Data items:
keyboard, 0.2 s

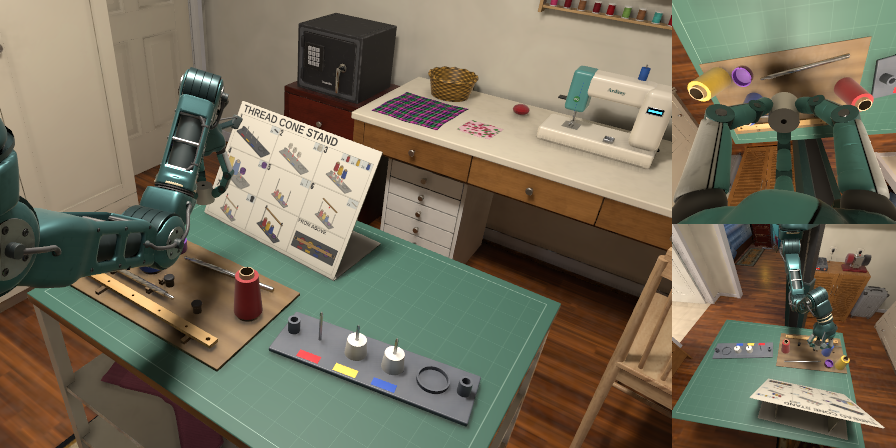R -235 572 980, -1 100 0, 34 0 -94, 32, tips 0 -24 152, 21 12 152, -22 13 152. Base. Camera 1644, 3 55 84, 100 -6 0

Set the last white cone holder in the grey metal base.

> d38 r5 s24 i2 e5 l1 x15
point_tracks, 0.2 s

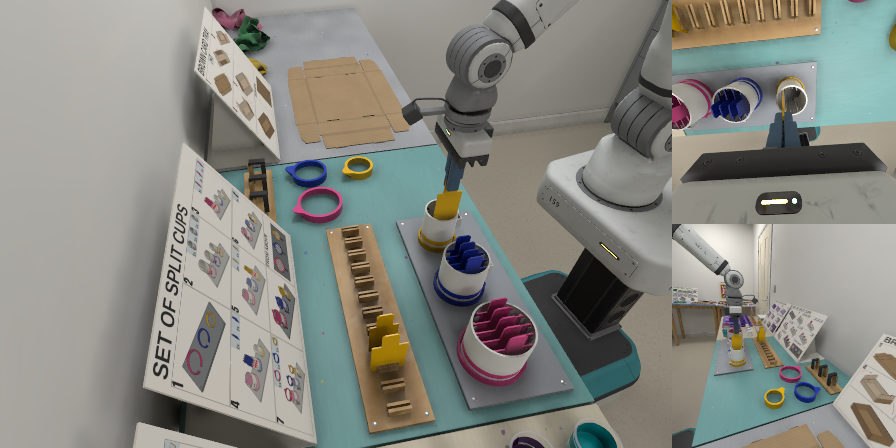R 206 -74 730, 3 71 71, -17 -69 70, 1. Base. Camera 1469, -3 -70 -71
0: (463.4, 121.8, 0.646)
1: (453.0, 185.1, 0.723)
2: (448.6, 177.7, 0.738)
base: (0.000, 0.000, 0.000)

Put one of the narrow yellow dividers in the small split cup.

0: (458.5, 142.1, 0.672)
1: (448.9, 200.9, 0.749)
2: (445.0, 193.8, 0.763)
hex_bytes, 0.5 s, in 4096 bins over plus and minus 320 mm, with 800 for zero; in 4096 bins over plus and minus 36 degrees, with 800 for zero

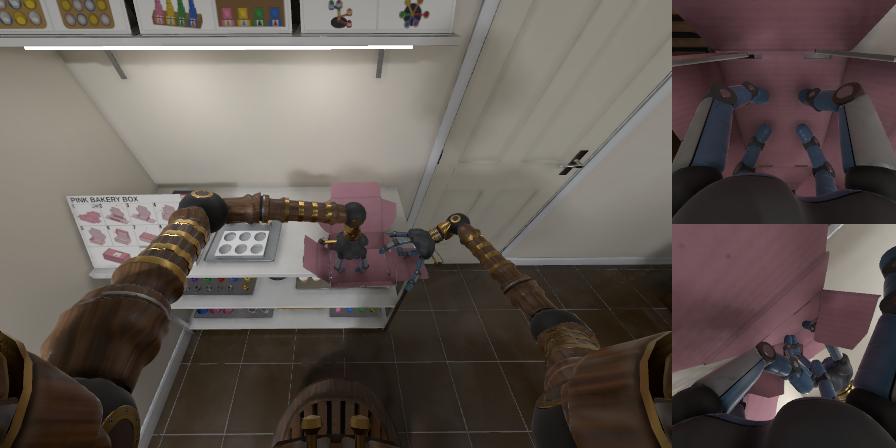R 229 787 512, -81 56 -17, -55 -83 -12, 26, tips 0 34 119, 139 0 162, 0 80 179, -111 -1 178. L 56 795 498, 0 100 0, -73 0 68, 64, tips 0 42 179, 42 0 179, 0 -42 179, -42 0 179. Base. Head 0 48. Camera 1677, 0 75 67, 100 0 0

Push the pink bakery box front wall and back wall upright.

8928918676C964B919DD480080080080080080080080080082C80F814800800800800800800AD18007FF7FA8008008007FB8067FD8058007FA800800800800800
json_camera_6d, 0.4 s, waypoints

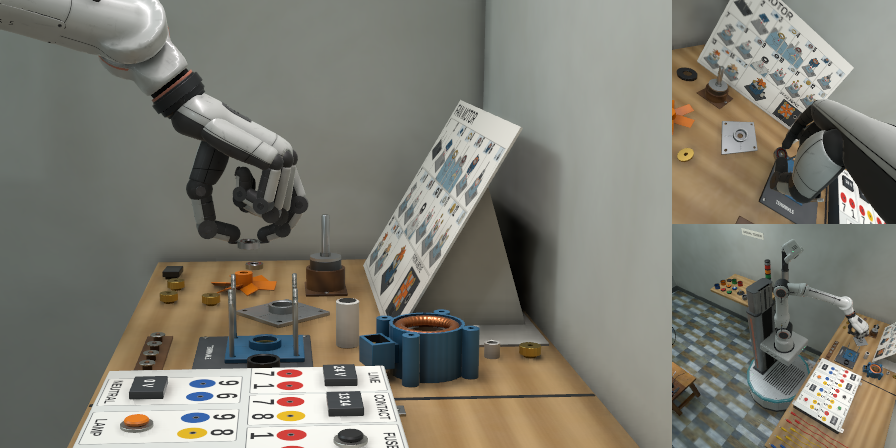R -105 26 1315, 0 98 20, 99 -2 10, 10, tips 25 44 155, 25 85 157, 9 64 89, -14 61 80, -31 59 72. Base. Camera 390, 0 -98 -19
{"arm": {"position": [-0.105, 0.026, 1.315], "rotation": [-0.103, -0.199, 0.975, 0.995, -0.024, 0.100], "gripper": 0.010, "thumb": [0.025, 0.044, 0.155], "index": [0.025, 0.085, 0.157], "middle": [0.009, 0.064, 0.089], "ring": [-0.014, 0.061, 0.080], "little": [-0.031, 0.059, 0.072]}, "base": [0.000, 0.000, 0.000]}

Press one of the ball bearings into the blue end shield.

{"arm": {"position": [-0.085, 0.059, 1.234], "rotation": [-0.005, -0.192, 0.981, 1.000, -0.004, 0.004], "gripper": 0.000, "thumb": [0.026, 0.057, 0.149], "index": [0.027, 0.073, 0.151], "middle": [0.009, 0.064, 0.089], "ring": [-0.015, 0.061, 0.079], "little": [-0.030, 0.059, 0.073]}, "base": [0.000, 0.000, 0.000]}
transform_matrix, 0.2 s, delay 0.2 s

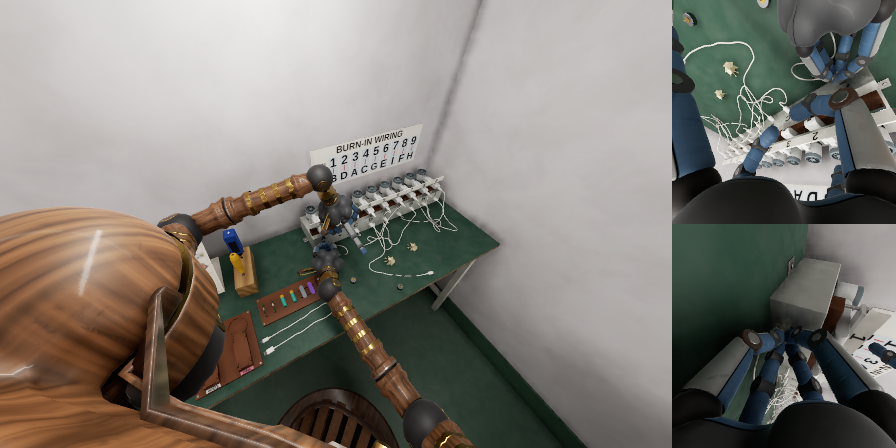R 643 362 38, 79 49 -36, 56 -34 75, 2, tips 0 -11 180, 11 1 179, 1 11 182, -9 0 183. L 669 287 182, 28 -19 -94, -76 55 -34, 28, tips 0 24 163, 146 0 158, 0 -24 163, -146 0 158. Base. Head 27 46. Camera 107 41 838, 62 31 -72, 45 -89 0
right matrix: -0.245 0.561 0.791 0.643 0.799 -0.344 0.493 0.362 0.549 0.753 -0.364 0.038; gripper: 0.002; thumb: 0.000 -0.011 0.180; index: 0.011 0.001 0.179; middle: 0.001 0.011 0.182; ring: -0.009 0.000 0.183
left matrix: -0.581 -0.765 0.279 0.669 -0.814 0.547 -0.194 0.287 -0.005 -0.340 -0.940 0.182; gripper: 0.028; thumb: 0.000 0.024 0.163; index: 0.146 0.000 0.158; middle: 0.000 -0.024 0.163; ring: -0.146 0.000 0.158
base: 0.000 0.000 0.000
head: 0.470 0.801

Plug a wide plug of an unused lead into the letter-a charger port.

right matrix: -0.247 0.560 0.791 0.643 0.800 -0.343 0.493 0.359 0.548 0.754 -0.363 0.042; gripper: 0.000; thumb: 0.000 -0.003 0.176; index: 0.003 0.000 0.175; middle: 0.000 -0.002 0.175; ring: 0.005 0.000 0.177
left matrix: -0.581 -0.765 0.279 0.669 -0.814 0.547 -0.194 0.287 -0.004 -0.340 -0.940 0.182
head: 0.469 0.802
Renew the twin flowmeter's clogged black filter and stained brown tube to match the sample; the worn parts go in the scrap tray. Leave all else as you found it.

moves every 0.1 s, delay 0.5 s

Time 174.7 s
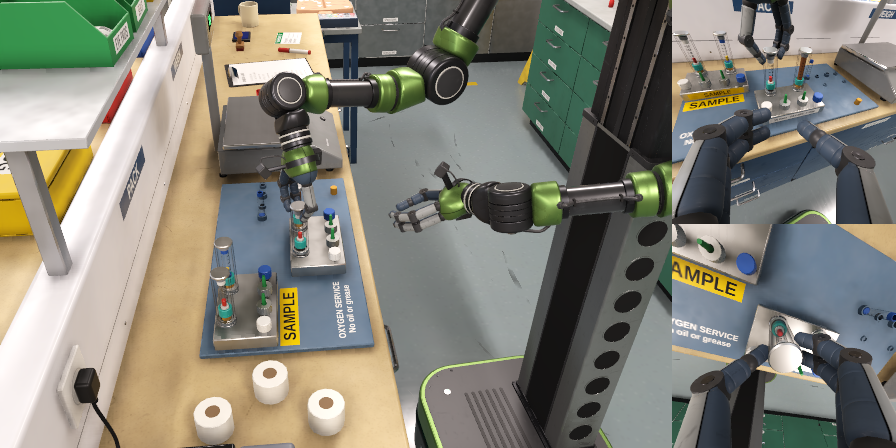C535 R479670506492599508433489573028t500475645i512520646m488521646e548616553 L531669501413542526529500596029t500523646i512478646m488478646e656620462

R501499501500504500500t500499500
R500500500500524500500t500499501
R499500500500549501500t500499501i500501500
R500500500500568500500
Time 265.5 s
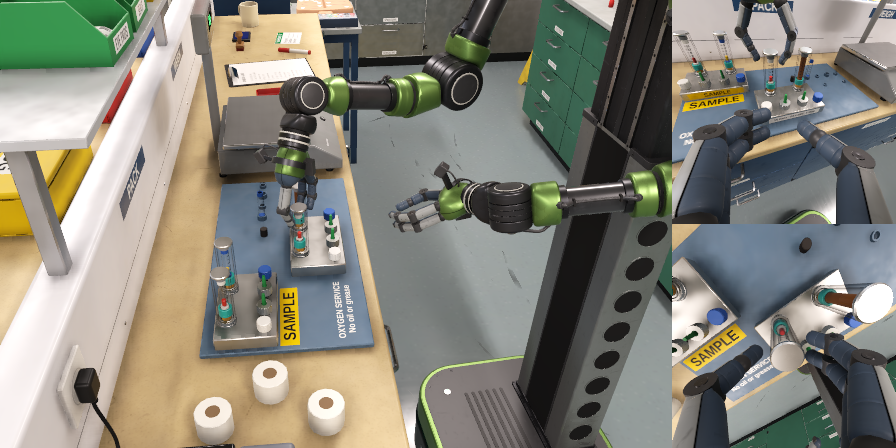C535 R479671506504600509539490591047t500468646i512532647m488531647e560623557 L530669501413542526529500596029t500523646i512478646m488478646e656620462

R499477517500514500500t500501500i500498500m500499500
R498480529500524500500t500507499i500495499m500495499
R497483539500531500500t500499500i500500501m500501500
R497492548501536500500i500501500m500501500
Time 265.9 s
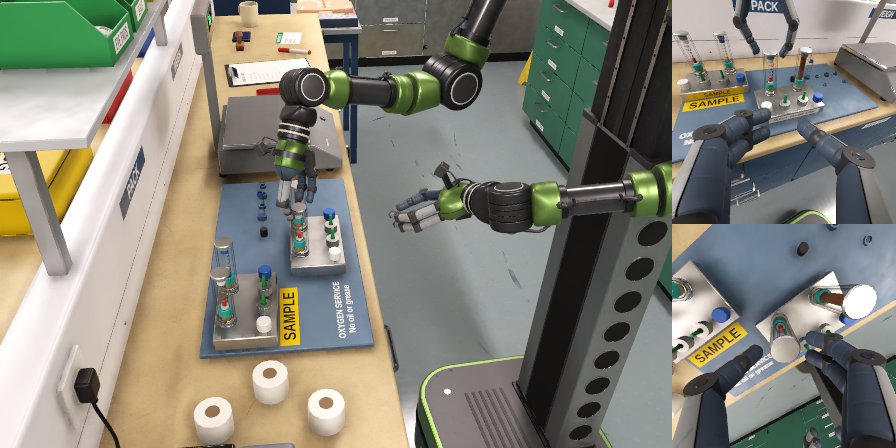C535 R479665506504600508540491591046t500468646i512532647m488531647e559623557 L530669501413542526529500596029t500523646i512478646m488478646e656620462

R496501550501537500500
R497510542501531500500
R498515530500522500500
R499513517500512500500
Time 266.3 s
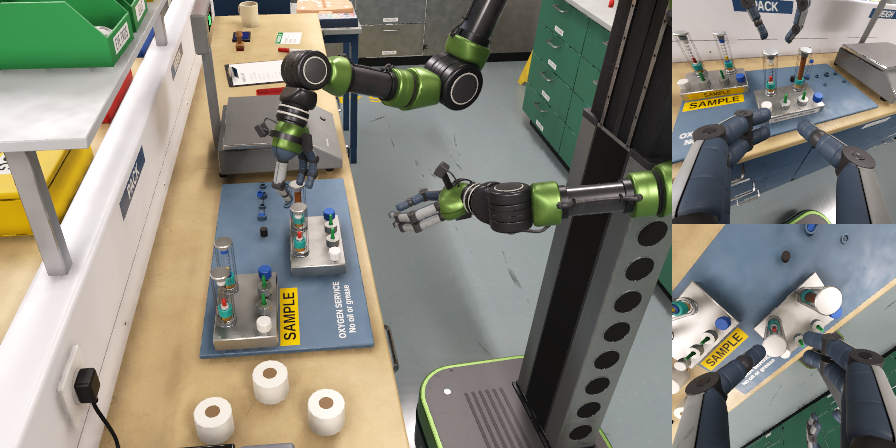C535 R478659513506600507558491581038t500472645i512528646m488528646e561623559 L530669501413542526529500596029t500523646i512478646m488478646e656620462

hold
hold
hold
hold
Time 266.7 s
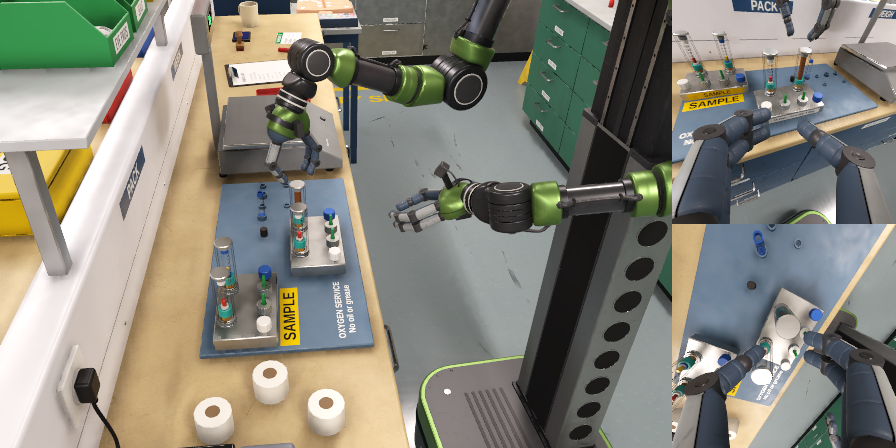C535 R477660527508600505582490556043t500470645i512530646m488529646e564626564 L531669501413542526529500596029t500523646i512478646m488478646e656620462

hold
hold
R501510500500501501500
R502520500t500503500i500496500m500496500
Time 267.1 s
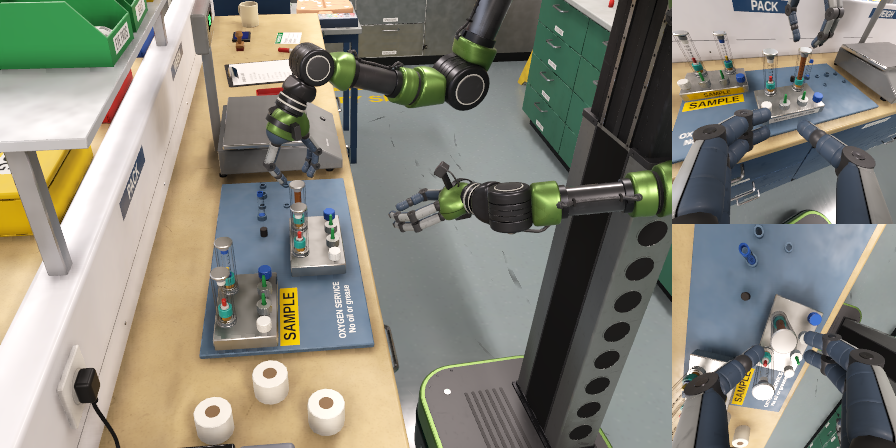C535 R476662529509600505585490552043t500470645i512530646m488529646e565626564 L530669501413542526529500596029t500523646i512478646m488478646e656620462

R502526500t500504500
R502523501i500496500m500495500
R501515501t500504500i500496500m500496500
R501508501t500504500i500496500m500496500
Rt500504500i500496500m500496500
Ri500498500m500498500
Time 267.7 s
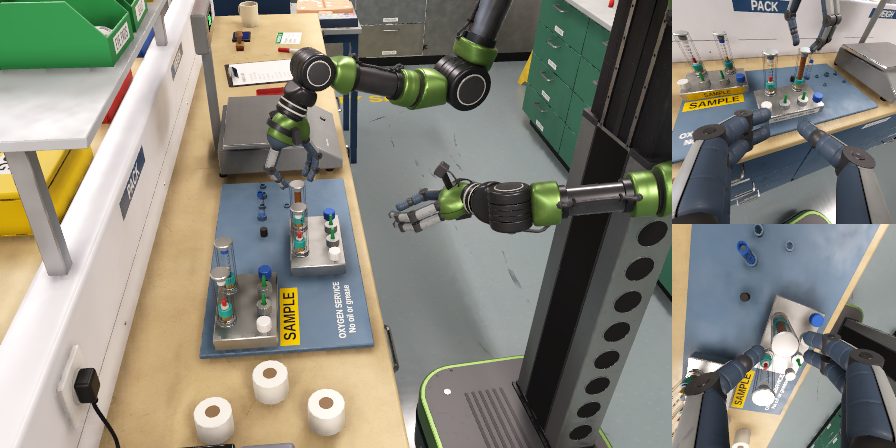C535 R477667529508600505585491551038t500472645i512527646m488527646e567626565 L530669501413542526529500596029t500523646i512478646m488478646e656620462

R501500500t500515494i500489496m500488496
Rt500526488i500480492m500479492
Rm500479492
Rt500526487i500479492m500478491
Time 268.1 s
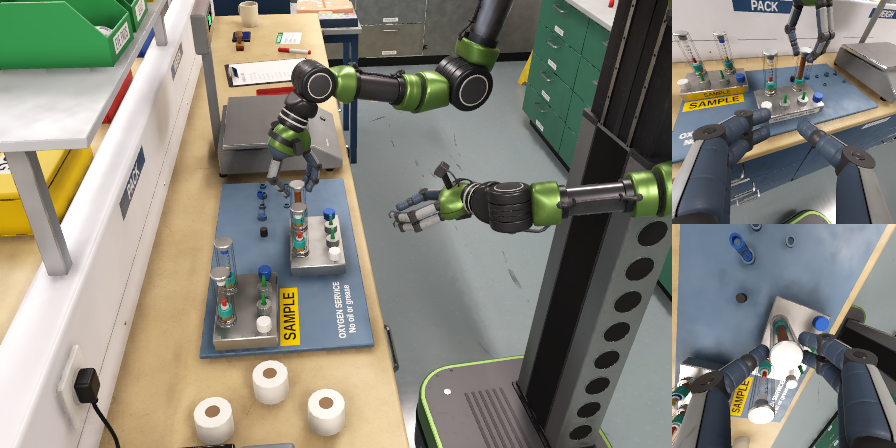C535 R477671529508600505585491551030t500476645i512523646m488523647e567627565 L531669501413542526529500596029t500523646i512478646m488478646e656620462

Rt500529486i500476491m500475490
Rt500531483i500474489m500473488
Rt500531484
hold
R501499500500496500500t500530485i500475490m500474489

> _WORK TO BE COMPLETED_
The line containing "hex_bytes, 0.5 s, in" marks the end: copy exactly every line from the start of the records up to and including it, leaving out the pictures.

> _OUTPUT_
keyboard, 0.2 s

R -235 572 980, -1 100 0, 34 0 -94, 32, tips 0 -24 152, 21 12 152, -22 13 152. Base. Camera 1644, 3 55 84, 100 -6 0

Set the last white cone holder in the grey metal base.

> d38 r5 s24 i2 e5 l1 x15
point_tracks, 0.2 s

R 206 -74 730, 3 71 71, -17 -69 70, 1. Base. Camera 1469, -3 -70 -71
0: (463.4, 121.8, 0.646)
1: (453.0, 185.1, 0.723)
2: (448.6, 177.7, 0.738)
base: (0.000, 0.000, 0.000)

Put one of the narrow yellow dividers in the small split cup.

0: (458.5, 142.1, 0.672)
1: (448.9, 200.9, 0.749)
2: (445.0, 193.8, 0.763)
hex_bytes, 0.5 s, in 4096 bins over plus and minus 320 mm, with 800 for zero; in 4096 bins over plus and minus 36 degrees, with 800 for zero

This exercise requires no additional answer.